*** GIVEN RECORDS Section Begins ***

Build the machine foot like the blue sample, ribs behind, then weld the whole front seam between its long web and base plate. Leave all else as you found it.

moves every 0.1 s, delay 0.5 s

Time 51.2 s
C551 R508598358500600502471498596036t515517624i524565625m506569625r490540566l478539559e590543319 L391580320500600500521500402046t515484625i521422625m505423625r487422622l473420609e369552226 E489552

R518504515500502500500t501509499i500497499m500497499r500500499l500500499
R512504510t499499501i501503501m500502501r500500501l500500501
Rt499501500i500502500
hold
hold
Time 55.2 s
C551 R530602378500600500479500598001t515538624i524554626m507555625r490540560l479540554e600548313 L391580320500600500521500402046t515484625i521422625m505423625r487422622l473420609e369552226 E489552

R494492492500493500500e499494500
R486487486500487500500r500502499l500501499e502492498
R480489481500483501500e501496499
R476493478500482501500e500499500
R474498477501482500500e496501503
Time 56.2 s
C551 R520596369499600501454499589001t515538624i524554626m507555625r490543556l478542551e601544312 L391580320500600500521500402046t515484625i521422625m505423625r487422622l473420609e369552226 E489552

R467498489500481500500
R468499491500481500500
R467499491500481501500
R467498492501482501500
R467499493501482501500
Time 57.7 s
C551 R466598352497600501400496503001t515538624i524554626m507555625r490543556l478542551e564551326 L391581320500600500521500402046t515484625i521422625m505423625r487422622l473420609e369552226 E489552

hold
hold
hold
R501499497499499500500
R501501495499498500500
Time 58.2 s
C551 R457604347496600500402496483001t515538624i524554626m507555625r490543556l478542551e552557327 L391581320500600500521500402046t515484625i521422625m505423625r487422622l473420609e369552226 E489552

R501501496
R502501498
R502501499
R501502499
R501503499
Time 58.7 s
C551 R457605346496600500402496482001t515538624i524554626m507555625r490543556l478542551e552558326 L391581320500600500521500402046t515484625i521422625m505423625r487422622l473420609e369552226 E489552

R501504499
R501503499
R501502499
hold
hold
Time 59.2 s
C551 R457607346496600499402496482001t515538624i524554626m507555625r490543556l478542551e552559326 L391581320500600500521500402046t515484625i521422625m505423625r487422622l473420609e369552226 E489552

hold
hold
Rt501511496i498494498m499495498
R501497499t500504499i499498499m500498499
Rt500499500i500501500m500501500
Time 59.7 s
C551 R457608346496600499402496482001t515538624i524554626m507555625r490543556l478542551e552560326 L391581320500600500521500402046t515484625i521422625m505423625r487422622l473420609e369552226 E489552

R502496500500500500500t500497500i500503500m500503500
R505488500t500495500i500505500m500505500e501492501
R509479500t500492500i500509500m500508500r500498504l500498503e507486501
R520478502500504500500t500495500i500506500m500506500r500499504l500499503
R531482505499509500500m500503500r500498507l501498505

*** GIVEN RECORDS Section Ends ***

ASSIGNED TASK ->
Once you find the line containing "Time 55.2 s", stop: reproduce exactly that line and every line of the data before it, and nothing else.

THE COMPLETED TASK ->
Build the machine foot like the blue sample, ribs behind, then weld the whole front seam between its long web and base plate. Leave all else as you found it.

moves every 0.1 s, delay 0.5 s

Time 51.2 s
C551 R508598358500600502471498596036t515517624i524565625m506569625r490540566l478539559e590543319 L391580320500600500521500402046t515484625i521422625m505423625r487422622l473420609e369552226 E489552

R518504515500502500500t501509499i500497499m500497499r500500499l500500499
R512504510t499499501i501503501m500502501r500500501l500500501
Rt499501500i500502500
hold
hold
Time 55.2 s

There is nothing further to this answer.